What do the Lullaby Trust do, and why are we running for them?
Heya, Emily here! I am running for the Lullaby Trust. The Lullaby Trust provides support for families affected by Sudden Infant Death Syndrome (SIDS) as well as investing in SIDS research. They support more than 800 bereaved families every year and the rate of SIDS have reduced by 83% since the charity was formed in 1991. It is obvious the positive impact that has been generated by increasing SIDS visibility and awareness. So much information that we think is common sense now, such as babies sleeping on their backs or the risks of co-sleeping came from research funded by the Lullaby Trust.
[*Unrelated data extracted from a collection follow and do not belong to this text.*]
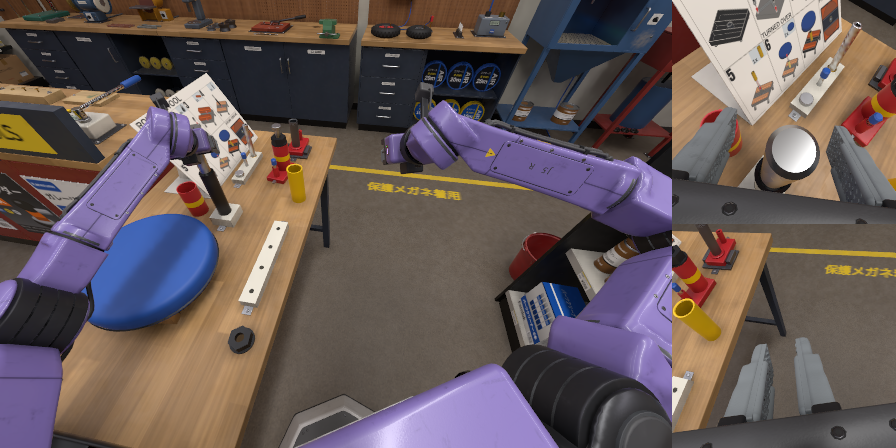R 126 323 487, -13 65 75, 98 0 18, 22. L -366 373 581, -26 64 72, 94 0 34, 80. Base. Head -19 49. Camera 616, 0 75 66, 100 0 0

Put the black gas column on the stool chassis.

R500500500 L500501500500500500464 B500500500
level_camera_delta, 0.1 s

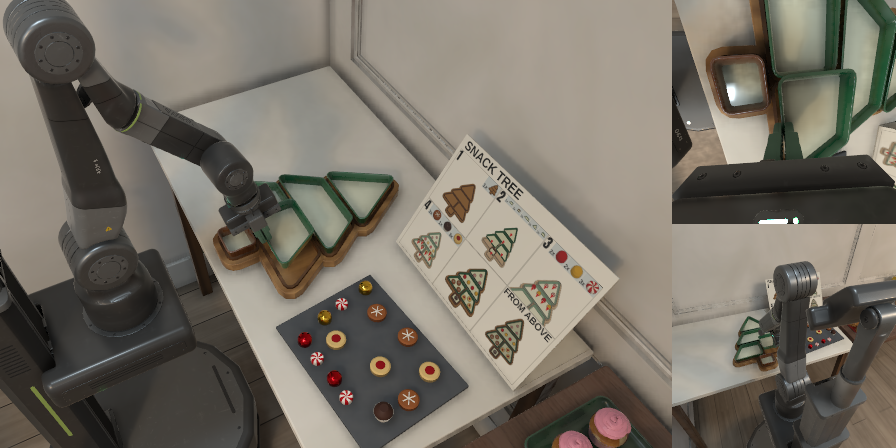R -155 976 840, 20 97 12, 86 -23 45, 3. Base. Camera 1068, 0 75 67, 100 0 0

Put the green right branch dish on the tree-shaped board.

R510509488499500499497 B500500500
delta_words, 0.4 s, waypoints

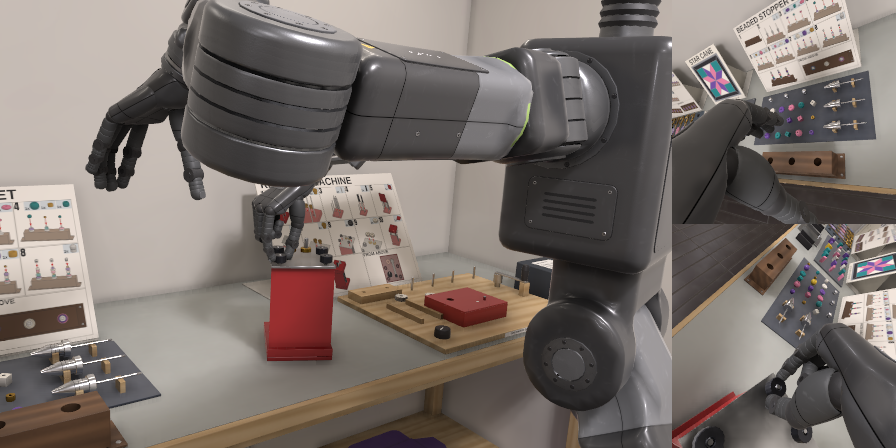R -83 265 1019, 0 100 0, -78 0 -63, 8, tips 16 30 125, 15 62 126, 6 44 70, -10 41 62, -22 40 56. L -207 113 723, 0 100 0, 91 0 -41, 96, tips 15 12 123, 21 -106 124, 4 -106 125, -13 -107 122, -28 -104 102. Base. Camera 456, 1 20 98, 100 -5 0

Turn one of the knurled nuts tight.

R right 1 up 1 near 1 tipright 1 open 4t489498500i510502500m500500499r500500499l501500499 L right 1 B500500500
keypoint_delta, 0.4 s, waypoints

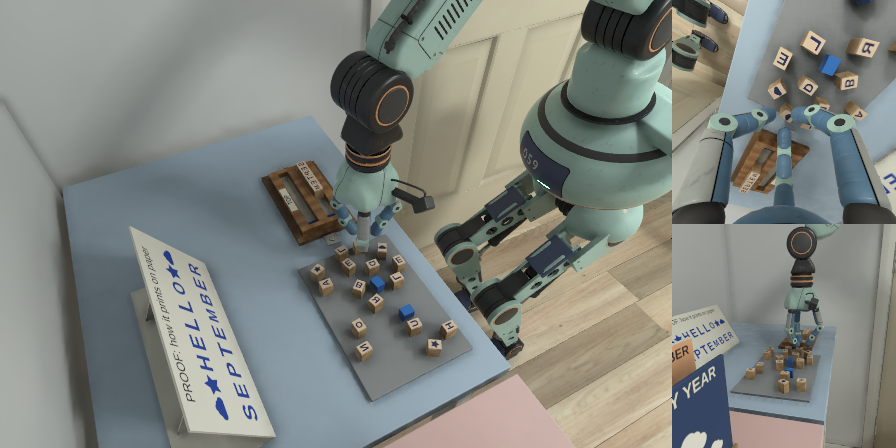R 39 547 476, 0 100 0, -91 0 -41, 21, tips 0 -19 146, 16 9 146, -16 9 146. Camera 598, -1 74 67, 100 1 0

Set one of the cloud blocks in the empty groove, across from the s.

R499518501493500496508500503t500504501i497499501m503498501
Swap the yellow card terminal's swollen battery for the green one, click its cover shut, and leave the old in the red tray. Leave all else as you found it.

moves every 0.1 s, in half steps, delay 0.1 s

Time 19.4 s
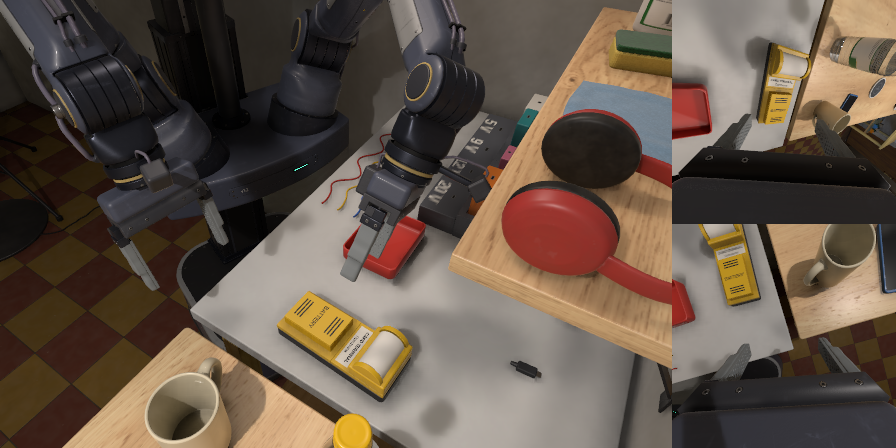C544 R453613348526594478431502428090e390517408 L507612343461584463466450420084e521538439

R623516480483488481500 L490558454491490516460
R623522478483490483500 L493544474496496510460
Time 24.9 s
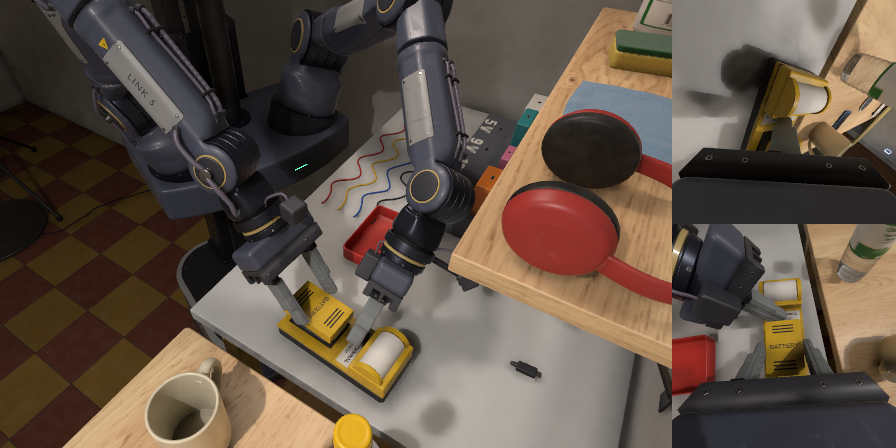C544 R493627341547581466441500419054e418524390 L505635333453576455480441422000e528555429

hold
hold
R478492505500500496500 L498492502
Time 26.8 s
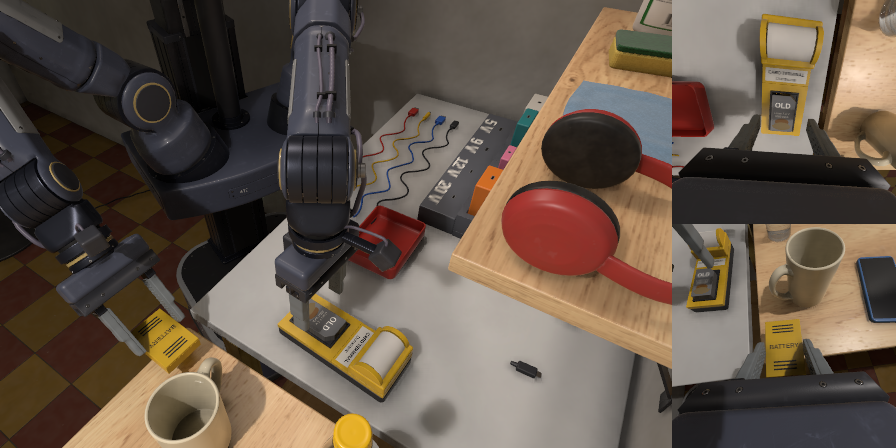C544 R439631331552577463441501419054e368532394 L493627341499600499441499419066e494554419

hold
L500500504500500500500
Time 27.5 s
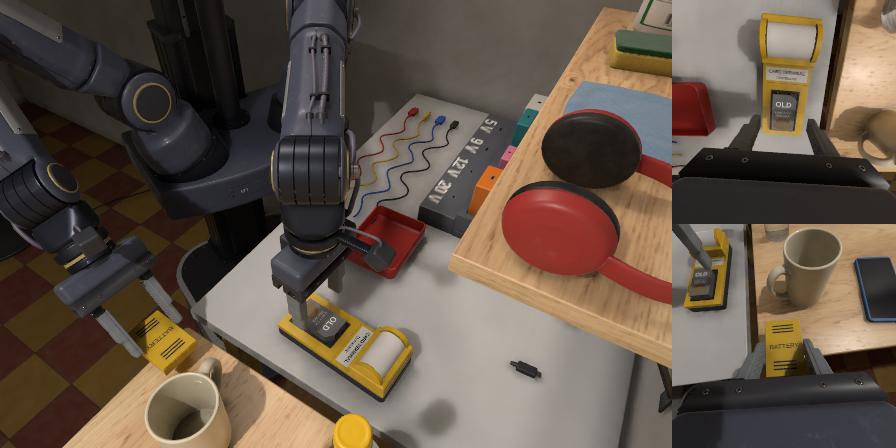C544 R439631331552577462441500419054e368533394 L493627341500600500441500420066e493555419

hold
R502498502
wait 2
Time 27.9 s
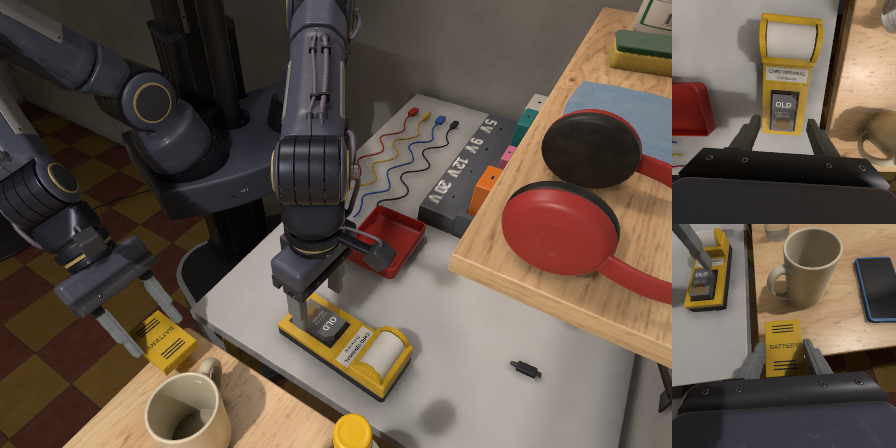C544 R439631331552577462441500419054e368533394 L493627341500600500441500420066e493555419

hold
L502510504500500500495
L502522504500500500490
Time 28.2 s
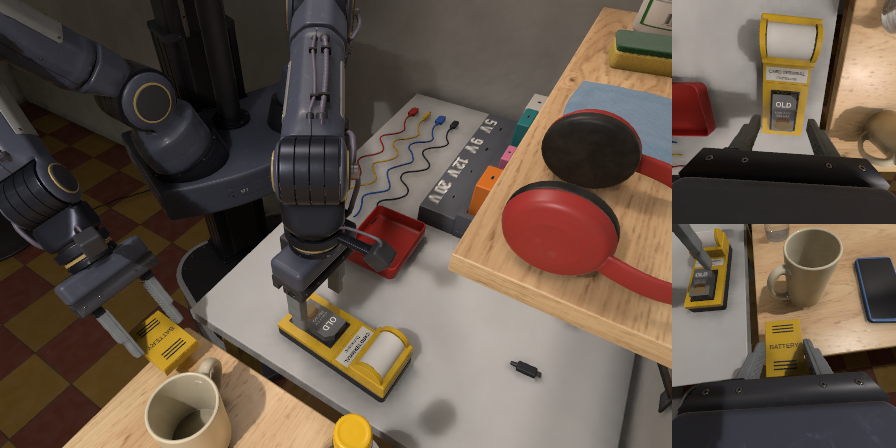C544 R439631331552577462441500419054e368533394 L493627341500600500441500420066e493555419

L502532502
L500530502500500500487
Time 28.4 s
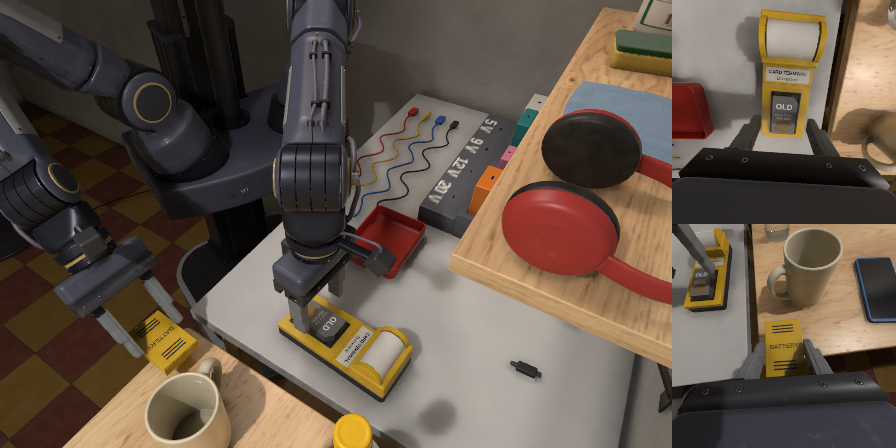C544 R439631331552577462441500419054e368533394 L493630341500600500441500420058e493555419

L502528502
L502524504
I am running for the Lullaby Trust, however, in recognition of the support they provided my parents when they lost Ben and when my brothers and I were born. On September 3rd 2000 Ben was born, at 36 hours old he passed away and it was never really clear why. The Lullaby Trust offered immediate bereavement support and counselling for my parents but one of the most influential things the charity runs is the Care of Next Infant (CONI) programme which supports parents if they go on to have other children, as you can only imagine how terrifying that must be. James, Oli, and I were all CONI babies; my mum had more regular checkups while she was pregnant as well as us once we were born and the reassurance was invaluable. The psychological impact of having children after a bereavement is immense but some of the simplest things can make a big difference: we all wore 'movement monitors' that ticked everytime we took a breath meaning my mum could turn her back for 30 seconds, make a cuppa tea, and know we were okay. So much of the support the charity provide is about providing reassurance and removing the sense of isolation for families whether that be through CONI or the community that they create.
The Lullaby Trust is an amazing cause and the money we raise will go toward continuing life-saving research and supporting families that are affected by SIDS. Bereavement at any stage in life is something that never leaves you but the support the Lullaby Trust provides makes it easier to move forward.